The biggest change, however, comes when the troupe is allowed to privatize and takes to the road, hoping to increase their audience appeal by changing their name to the “Shenzhen All-Stars Rock and Breakdance Electronic Band” despite the fact that none of the members have ever been to Shenzhen.
Platform was chosen as the second best film of the decade by Cinematheque, a group of more than sixty film experts associated with the Toronto International Film Festival (TIFF) and continues to be one of Jia’s most well-regarded and influential works.
Also of the note, Platform introduces an important recurring character in Jia’s filmography: Cui Mingliang’s cousin Sanming, an unfortunate peasant seemingly doomed to a life in the coalmines of Shanxi.
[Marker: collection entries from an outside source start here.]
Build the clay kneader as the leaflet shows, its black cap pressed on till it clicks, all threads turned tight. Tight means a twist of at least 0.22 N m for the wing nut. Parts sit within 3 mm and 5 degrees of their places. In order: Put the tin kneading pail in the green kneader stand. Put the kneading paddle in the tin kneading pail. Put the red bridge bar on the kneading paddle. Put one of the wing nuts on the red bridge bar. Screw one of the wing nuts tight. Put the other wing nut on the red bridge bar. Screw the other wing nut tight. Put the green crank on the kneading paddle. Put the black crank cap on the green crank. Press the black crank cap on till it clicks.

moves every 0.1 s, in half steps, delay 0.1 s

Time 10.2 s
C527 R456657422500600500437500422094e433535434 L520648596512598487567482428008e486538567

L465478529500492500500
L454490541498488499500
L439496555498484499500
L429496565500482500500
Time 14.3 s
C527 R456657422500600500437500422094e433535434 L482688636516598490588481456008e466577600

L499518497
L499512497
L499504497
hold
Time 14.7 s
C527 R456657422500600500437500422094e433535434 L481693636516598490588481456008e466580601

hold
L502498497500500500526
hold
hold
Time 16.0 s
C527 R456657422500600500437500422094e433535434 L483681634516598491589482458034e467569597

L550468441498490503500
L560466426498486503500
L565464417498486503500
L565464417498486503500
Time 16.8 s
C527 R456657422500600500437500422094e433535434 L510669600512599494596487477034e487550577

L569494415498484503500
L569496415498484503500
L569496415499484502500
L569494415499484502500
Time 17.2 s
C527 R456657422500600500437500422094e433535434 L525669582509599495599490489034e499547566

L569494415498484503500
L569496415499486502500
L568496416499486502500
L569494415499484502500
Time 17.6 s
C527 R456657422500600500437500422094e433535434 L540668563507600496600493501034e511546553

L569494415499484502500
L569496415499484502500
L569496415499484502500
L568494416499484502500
Played by Jia’s real-life cousin Han Sanming, the character later returns for cameos in both The World and A Touch of Sin and takes the lead in Still Life, Jia’s award-winning 2006 release.
3. Unknown Pleasures (2002)
Unknown Pleasures introduces us to two apathetic and underachieving young men, Bin Bin (Zhao Weiwei) and Xiao Ji (Wu Qiong), who spend their days roaming about aimlessly in Datong, a rapidly advancing coal-mining city in Shanxi province. The film marks Jia’s first foray into digital video, forsaking the grittiness of the first two films for somewhat crisper, cleaner images. Much like Xiao Wu and Platform, the plot reveals itself slowly and meticulously as the unobtrusive camerawork relegates the viewer to an ever-present, but distant, spectator.
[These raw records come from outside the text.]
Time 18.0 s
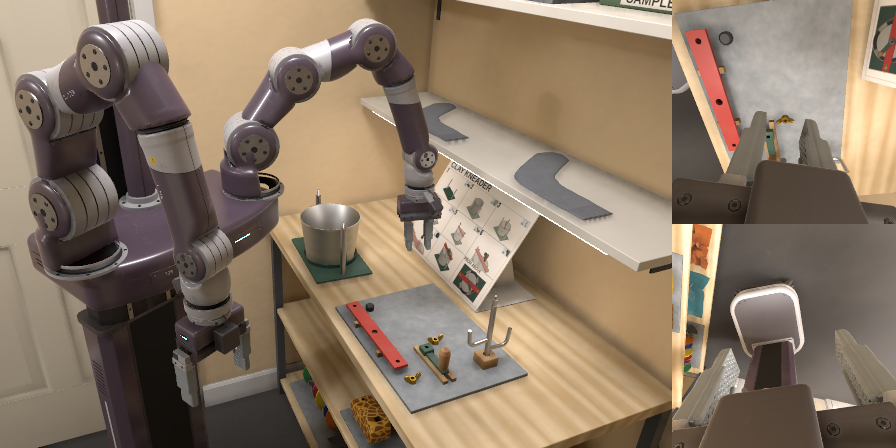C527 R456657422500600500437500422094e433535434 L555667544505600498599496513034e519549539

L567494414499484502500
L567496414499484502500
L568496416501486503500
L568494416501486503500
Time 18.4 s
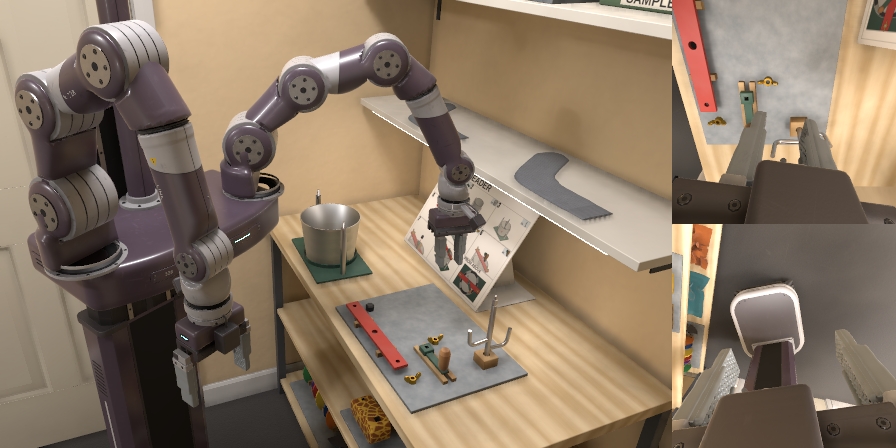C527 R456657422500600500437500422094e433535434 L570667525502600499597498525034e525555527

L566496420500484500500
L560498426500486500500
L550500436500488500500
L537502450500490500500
The vast environmental changes taking place in China, a peripheral element in the first two films, becomes a key element in Unknown Pleasures. As Datong is demolished and reconstructed all around them, Bin Bin and Xiao Ji are left feeling alienated and lost within their own hometown and their feeble and misguided attempts to improve their social situation, culminating in a pathetically amateurish attempted bank robbery, are met with constant failure.
Xiao Ji falls in love with Qiao Qiao (Zhao Tao), a local dancer recently employed to promote a thriving liquor chain, much to the chagrin of her thuggish boyfriend/agent, Qiao San (Li Zhubin). Meanwhile, Bin Bin struggles to come to terms with his girlfriend’s plans to leave for university in Beijing, a situation made even more difficult by the recent discovery that he has hepatitis.
Fresh on the heels of joining the WTO, China has become inundated with American products and decontextualized elements of American pop culture despite ongoing social anxieties regarding the relationship between the two powerful nations. Bin Bin, for example, is rewarded with a can of Coca-Cola while Xiao Ji’s unhealthy fascination with the glamorized criminality of Pulp Fiction, coupled with the ‘get rich no matter what’ sentimentality of the time, ultimately leads to the duo’s downfall.
Much like Platform, the film makes excellent use of contemporary pop music and television clips to accurately capture a specific period in time. For example, when we join a group of locals on the street, huddled around a small television to witness the announcement that Beijing will host the 2008 Olympics, we cannot help but celebrate with them. However, the Olympic fanfare is powerfully juxtaposed with an indifferent Xiao Ji, who leans against a nearby market stall, recovering from the shock of an unexpected beating by Qiao San’s gang of thugs.
Jia also takes the opportunity to playfully examine the role of his own films within the youth subculture of the time. In one of the film’s few lighter moments, Xiao Wu (Wang Hongwei) attempts to purchase bootleg DVDs of Xiao Wu and Platform from Bin Bin, who has taken to peddling pirated movies from a makeshift street cart. To Xiao Wu’s great disappointment, however, Bin Bin has neither film in stock.